The randomly selected x and y coordinates used for generating 41 × 41 sample points

As it was observed in the above 1D example, the inversion based 1D IRLS-FT algorithm can successfully be applied in processing non-regularly sampled data set. This important observation is extended to the two-dimensional case by testing the 2D IRLS-FT method on the randomly selected set of sample points. The result is shown in Fig. 8, where for the sake of comparison the 2D IRLS spectrum of the regularly sampled data sets (same as in Fig. 5 on the right) is also presented.

Fig. 8
figure 8

IRLS-FT spectrum of the magnetic data set calculated on equidistant grid (left), IRLS-FT spectrum of the magnetic data set calculated on the non-equidistant grid (right)

As can be seen, the two spectra are the same (both calculations were performed with the same inversion parameters using series expansion by means of Hermite functions of M = 28 order). The produced spectra prove that the 2D IRLS-FT algorithm has also a very important feature that it works on both regularly or irregularly sampled data sets. From this fact it is straightforward to expect, that the method gives the same result in reducing to pole for both regularly sampled (in Fig. 9, left) and randomly sampled data sets (Fig. 9, right).

Fig. 9
figure 9

The pole reduced magnetic data sets using IRLS-FT. Equidistant sampling was used in the left, non-equidistant (random) sampling was used in the right

As it was observed in the above 1D example, the inversion based 1D IRLS-FT algorithm was successfully applied in processing non-regularly sampled data set.
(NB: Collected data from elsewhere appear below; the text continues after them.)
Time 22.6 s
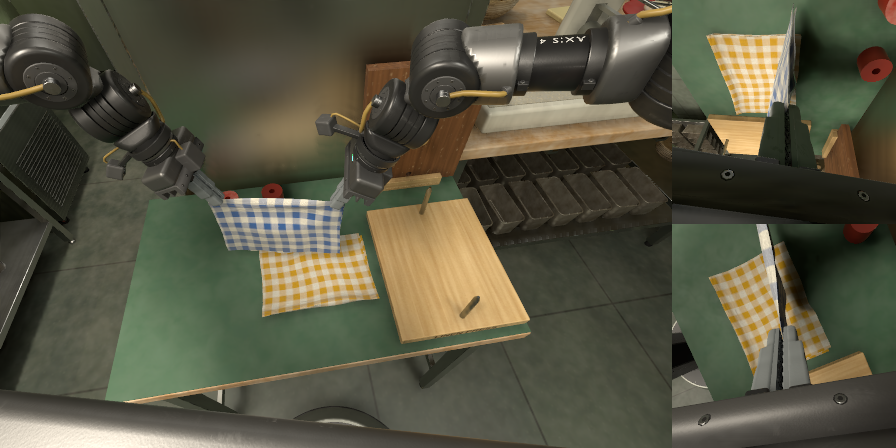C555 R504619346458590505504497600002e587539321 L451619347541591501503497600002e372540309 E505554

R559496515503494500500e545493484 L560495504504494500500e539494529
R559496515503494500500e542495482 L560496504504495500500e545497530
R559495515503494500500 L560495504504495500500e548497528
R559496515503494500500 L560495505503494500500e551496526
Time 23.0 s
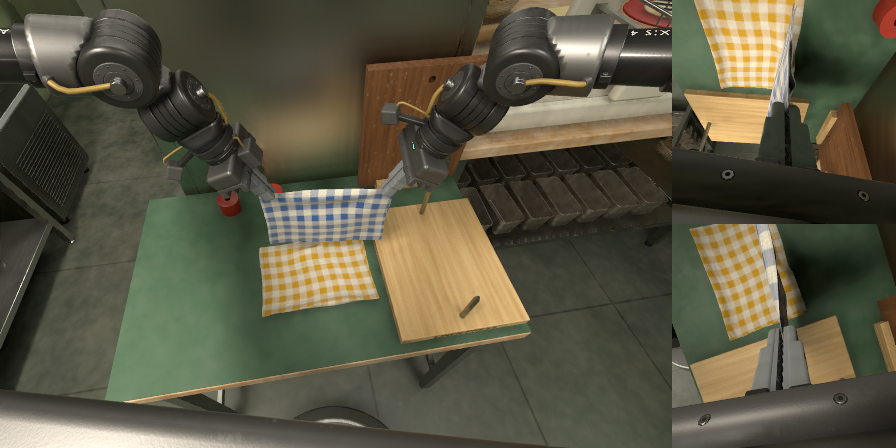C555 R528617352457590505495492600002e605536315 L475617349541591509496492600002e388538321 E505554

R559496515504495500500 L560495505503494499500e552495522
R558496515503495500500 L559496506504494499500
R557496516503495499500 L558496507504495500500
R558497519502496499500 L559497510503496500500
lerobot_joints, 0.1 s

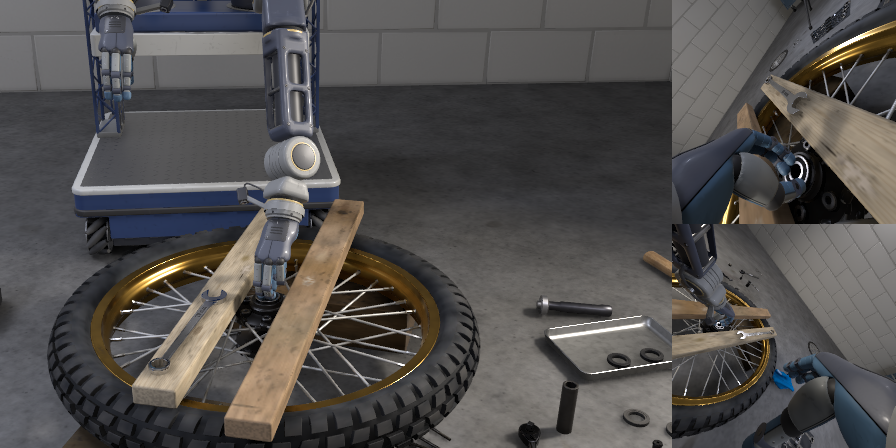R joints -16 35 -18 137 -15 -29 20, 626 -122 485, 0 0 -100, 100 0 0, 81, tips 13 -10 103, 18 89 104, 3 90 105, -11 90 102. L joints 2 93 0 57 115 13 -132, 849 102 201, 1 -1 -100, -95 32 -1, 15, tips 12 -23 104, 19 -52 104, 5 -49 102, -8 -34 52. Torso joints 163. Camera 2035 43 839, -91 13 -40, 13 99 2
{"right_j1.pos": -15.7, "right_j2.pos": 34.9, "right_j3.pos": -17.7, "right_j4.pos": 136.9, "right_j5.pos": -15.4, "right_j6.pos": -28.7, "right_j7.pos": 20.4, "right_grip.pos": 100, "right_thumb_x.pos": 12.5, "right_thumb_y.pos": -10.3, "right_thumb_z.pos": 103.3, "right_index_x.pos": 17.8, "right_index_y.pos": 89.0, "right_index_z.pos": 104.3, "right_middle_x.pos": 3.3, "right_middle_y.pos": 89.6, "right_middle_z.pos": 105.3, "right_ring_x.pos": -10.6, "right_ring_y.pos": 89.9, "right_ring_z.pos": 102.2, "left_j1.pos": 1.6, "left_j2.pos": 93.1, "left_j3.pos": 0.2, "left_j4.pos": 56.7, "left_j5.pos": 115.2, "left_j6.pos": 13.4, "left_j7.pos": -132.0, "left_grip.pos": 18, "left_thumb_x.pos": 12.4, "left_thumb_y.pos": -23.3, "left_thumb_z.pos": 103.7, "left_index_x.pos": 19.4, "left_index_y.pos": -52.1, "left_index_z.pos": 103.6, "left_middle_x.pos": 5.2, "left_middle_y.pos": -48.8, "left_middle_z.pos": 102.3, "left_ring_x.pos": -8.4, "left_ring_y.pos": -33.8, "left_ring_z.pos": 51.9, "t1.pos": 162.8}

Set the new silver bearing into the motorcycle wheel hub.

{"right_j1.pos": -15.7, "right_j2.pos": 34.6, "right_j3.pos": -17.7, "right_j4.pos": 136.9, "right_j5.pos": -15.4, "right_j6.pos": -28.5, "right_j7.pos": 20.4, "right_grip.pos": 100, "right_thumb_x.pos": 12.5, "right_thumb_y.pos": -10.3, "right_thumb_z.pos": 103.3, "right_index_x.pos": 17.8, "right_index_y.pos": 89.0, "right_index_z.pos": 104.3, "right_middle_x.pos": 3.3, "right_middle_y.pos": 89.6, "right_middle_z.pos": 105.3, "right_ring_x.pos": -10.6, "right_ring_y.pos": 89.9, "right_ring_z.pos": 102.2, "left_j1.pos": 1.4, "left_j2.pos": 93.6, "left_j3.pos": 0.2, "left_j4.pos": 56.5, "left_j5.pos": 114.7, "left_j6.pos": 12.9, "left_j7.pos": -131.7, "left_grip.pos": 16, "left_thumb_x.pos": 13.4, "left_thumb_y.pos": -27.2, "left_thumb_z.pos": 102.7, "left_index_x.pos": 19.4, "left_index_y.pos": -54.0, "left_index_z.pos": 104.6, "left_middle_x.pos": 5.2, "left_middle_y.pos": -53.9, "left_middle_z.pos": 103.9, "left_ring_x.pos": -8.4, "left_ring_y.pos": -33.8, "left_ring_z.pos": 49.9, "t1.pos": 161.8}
This important observation has been extended to the two-dimensional case by testing the 2D IRLS-FT method on the randomly selected set of sample points to give a similar result.

4 Conclusion

We present a further theoretical development of the robust inversion based IRLS-FT method for application in random walk geophysical measurement data processing. This new applicability enables field measurements to be taken at unequal intervals, in that, measurements are obtained without preliminary geodetic work. The introduced IRLS-FT method treats the Fourier transform as an inverse problem. The complex spectrum is discretized by series expansion and the inversion problem is solved for the series expansion coefficients. Taking advantage of the fact, that the Hermite functions are eigenfunctions of the Fourier Transform, they were chosen as basis functions making the algorithm quicker for computation of the Jacobian matrix even in 2D problems.

Both one and two-dimensional applications of the IRLS- FT showed favorable results for the new method. In one dimension, IRLS-FT processed waveforms were similar for both equidistant and non-equidistant (even random) sampling. An application on magnetic data showed similar results indicating that the new FT method is applicable irrespective of the sampling protocol applied in the field survey or data acquisition process. The data processing strength of the IRLS- FT method quickens field data acquisition as measurements are not necessarily taken on a grid.

Comparatively, the inversion-based Fourier transformation algorithm proved to have a higher noise rejection capability than the traditional DFT method as demonstrated in reduction to pole of magnetic data (Dobróka et al. 2017). In this paper, it was further shown that the inversion-based Fourier transformation algorithm can be effectively used in processing data set collected in non-equidistant (even in random walk) measurement geometry.